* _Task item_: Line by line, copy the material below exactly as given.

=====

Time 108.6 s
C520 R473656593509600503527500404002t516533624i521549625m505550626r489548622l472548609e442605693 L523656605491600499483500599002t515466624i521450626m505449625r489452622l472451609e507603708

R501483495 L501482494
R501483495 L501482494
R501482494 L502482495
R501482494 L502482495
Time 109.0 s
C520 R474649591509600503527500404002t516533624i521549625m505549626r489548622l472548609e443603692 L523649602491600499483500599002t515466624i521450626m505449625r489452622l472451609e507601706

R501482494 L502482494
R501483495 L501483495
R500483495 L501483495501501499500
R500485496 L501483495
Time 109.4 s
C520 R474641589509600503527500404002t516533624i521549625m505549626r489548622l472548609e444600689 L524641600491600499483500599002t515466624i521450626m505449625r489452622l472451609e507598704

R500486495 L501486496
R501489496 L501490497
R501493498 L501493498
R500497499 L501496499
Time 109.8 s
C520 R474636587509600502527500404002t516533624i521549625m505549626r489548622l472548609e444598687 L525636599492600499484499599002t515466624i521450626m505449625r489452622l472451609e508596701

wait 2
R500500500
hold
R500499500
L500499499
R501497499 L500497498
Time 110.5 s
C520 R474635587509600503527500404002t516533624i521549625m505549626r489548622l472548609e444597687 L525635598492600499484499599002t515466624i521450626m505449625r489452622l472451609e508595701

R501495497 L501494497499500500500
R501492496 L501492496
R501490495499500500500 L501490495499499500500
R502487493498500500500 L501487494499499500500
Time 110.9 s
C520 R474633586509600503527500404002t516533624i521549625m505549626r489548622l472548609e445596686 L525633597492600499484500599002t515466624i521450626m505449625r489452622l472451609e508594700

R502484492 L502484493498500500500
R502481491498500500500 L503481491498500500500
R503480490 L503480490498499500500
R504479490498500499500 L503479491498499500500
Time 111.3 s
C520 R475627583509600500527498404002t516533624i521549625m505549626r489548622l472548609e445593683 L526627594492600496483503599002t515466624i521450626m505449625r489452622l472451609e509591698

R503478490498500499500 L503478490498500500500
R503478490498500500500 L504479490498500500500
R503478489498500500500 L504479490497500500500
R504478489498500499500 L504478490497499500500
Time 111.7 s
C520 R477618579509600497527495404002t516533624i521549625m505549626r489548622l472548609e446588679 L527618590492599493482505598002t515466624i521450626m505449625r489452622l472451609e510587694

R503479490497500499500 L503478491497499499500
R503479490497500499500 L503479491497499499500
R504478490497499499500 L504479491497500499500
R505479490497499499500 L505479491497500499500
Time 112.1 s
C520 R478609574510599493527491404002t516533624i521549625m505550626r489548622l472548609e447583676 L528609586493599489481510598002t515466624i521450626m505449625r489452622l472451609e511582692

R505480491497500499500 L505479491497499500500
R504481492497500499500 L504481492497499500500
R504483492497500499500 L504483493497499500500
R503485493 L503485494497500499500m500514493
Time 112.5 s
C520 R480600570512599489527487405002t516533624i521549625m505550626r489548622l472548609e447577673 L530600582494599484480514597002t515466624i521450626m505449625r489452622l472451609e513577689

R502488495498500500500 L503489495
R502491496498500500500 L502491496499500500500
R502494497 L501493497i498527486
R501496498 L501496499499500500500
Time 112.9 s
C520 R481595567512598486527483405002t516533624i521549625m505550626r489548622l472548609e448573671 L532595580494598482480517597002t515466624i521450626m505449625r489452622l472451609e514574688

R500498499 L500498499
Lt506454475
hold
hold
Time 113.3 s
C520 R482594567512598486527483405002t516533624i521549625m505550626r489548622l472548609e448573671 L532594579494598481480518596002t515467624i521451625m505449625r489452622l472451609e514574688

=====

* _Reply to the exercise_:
Time 108.6 s
C520 R473656593509600503527500404002t516533624i521549625m505550626r489548622l472548609e442605693 L523656605491600499483500599002t515466624i521450626m505449625r489452622l472451609e507603708

R501483495 L501482494
R501483495 L501482494
R501482494 L502482495
R501482494 L502482495
Time 109.0 s
C520 R474649591509600503527500404002t516533624i521549625m505549626r489548622l472548609e443603692 L523649602491600499483500599002t515466624i521450626m505449625r489452622l472451609e507601706

R501482494 L502482494
R501483495 L501483495
R500483495 L501483495501501499500
R500485496 L501483495
Time 109.4 s
C520 R474641589509600503527500404002t516533624i521549625m505549626r489548622l472548609e444600689 L524641600491600499483500599002t515466624i521450626m505449625r489452622l472451609e507598704

R500486495 L501486496
R501489496 L501490497
R501493498 L501493498
R500497499 L501496499
Time 109.8 s
C520 R474636587509600502527500404002t516533624i521549625m505549626r489548622l472548609e444598687 L525636599492600499484499599002t515466624i521450626m505449625r489452622l472451609e508596701

wait 2
R500500500
hold
R500499500
L500499499
R501497499 L500497498
Time 110.5 s
C520 R474635587509600503527500404002t516533624i521549625m505549626r489548622l472548609e444597687 L525635598492600499484499599002t515466624i521450626m505449625r489452622l472451609e508595701

R501495497 L501494497499500500500
R501492496 L501492496
R501490495499500500500 L501490495499499500500
R502487493498500500500 L501487494499499500500
Time 110.9 s
C520 R474633586509600503527500404002t516533624i521549625m505549626r489548622l472548609e445596686 L525633597492600499484500599002t515466624i521450626m505449625r489452622l472451609e508594700

R502484492 L502484493498500500500
R502481491498500500500 L503481491498500500500
R503480490 L503480490498499500500
R504479490498500499500 L503479491498499500500
Time 111.3 s
C520 R475627583509600500527498404002t516533624i521549625m505549626r489548622l472548609e445593683 L526627594492600496483503599002t515466624i521450626m505449625r489452622l472451609e509591698

R503478490498500499500 L503478490498500500500
R503478490498500500500 L504479490498500500500
R503478489498500500500 L504479490497500500500
R504478489498500499500 L504478490497499500500
Time 111.7 s
C520 R477618579509600497527495404002t516533624i521549625m505549626r489548622l472548609e446588679 L527618590492599493482505598002t515466624i521450626m505449625r489452622l472451609e510587694

R503479490497500499500 L503478491497499499500
R503479490497500499500 L503479491497499499500
R504478490497499499500 L504479491497500499500
R505479490497499499500 L505479491497500499500
Time 112.1 s
C520 R478609574510599493527491404002t516533624i521549625m505550626r489548622l472548609e447583676 L528609586493599489481510598002t515466624i521450626m505449625r489452622l472451609e511582692

R505480491497500499500 L505479491497499500500
R504481492497500499500 L504481492497499500500
R504483492497500499500 L504483493497499500500
R503485493 L503485494497500499500m500514493
Time 112.5 s
C520 R480600570512599489527487405002t516533624i521549625m505550626r489548622l472548609e447577673 L530600582494599484480514597002t515466624i521450626m505449625r489452622l472451609e513577689

R502488495498500500500 L503489495
R502491496498500500500 L502491496499500500500
R502494497 L501493497i498527486
R501496498 L501496499499500500500
Time 112.9 s
C520 R481595567512598486527483405002t516533624i521549625m505550626r489548622l472548609e448573671 L532595580494598482480517597002t515466624i521450626m505449625r489452622l472451609e514574688

R500498499 L500498499
Lt506454475
hold
hold
Time 113.3 s
C520 R482594567512598486527483405002t516533624i521549625m505550626r489548622l472548609e448573671 L532594579494598481480518596002t515467624i521451625m505449625r489452622l472451609e514574688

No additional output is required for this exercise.